Drew Silver, the protagonist of One Last Thing Before I Go by Jonathan Tropper, is a screw up. His ex-wife thinks so. His 18-year-old daughter thinks so. The other divorced men he’s friends with think so. I thought he was kind of a screw up, too. He’s an endearing screw-up, if that makes any sense.
Silver was in a rock band 15 years ago that produced a mega one hit wonder. Now he lives in The Versailles, a run down apartment building where divorced and depressed men go after leaving their families. He still plays the drums at weddings, bat mitzvahs, and sweet 16 birthday parties. Sometimes he’s recognized (Hey, you were in that band that had that song!) but he mostly lives a dull existence. Sometimes he goes home with one of the back-up singers in the wedding band. Most of the time he goes home alone.
He has no relationship with his daughter Casey, having kind of given up being a father after realizing he’s complete crap at it. He still loves his ex-wife Denise. She still hates him.
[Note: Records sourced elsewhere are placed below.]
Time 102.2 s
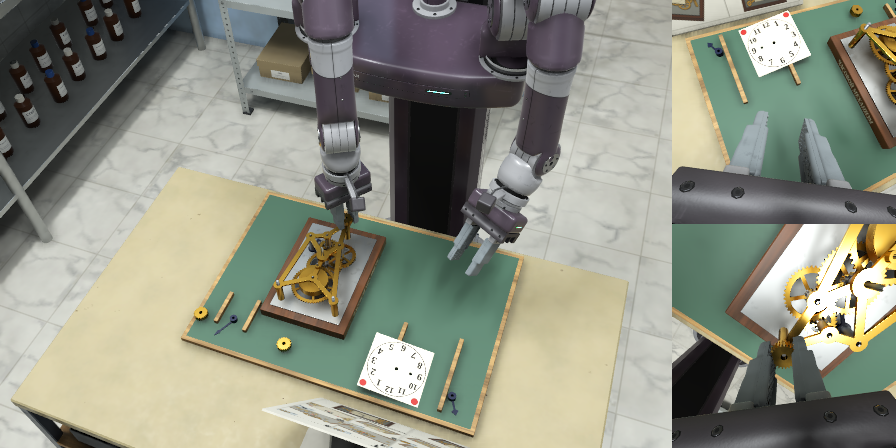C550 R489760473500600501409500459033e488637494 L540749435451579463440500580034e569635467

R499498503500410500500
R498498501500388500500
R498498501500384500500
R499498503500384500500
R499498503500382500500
One day while hanging out by the pool at The Versailles, Silver’s daughter Casey drops a bomb on him: she’s pregnant. He doesn’t understand why she’s come to him when he’s been an absent father all her life. Maybe she’s giving him a chance to redeem himself. She’s about to head to college in the fall and Baby on Board is not what she had planned. She wants him to take her to get an abortion. Casey refuses to tell her mother mainly because Denise is getting remarried in a couple of weeks and is in full Bride Mode: she can’t see anything unless it’s about her wedding.
Silver and Casey are in the waiting room of the abortion clinic when Silver’s life really goes down the tubes. He blacks out. He thinks he’s died. He can hear his daughter’s voice shouting at him as he fades away. She hasn’t sounded that scared since she was a child. He wakes up in the hospital and is told that he has to have heart surgery to repair a defect or he will die. The doctor who wants to perform the surgery? His ex-wife’s fiancé. Awkward.
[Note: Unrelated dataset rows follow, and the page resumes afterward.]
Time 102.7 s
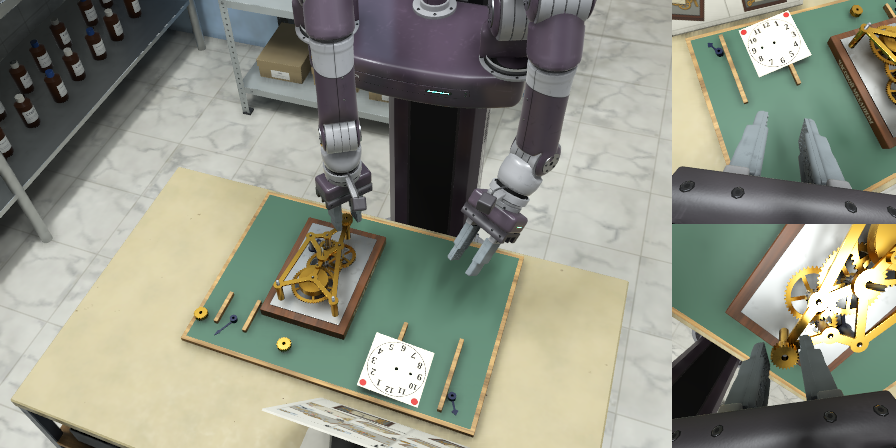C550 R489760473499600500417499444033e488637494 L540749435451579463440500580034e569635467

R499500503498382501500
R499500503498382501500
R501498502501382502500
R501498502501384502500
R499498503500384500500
Silver decides against the surgery which almost made me stop reading until I understood why he decides against it. He thinks he’s a piece of…work, if you get my drift. He believes he’s no good to anyone and no one wants him around so death is a better option than hanging around The Versailles for the next 40 years where the college girls around the pool never age but the heartbroken men who live there do.
Silver doesn’t seem to understand a few things: his daughter wants him around. His parents want him around. Denise wants him around. Even her fiancé the surgeon wants him around (he’s one of those obnoxious people who sees the good in everyone). But Silver is adamant that he’d rather die.
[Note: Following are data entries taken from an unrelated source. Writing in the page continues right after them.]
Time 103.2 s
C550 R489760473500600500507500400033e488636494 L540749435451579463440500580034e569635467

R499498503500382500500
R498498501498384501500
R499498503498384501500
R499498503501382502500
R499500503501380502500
But he seems to have forgotten how persuasive families can be. He gets in a fist fight with his brother because his brother wants him to have the surgery. His rabbi father goes Old Testament on him to try to change his mind. His mother pulls the ultimate Mom Card of “I’m very disappointed in you.”
And you know where this is going, right? I’m not ruining anything here. You kind of know he’s going to have the surgery. Although there were a few pages there I thought “This guy’s actually going to die on purpose”. By the end of the book he finally sees the light (and no, it’s not the Other Side) and finds out what he has to live for.
If I took anything away from this book (besides laughing my head off because Jonathan Tropper is one funny dude) it’s the simple and sappy message of let people love you. That’s it. Those that care if you breathe or not are the most important ones and you have to let them care if you breathe or not. And let’s face it, when we feel at our most unlovable, that’s when people come swooping in with their wonderfully annoying unconditional love.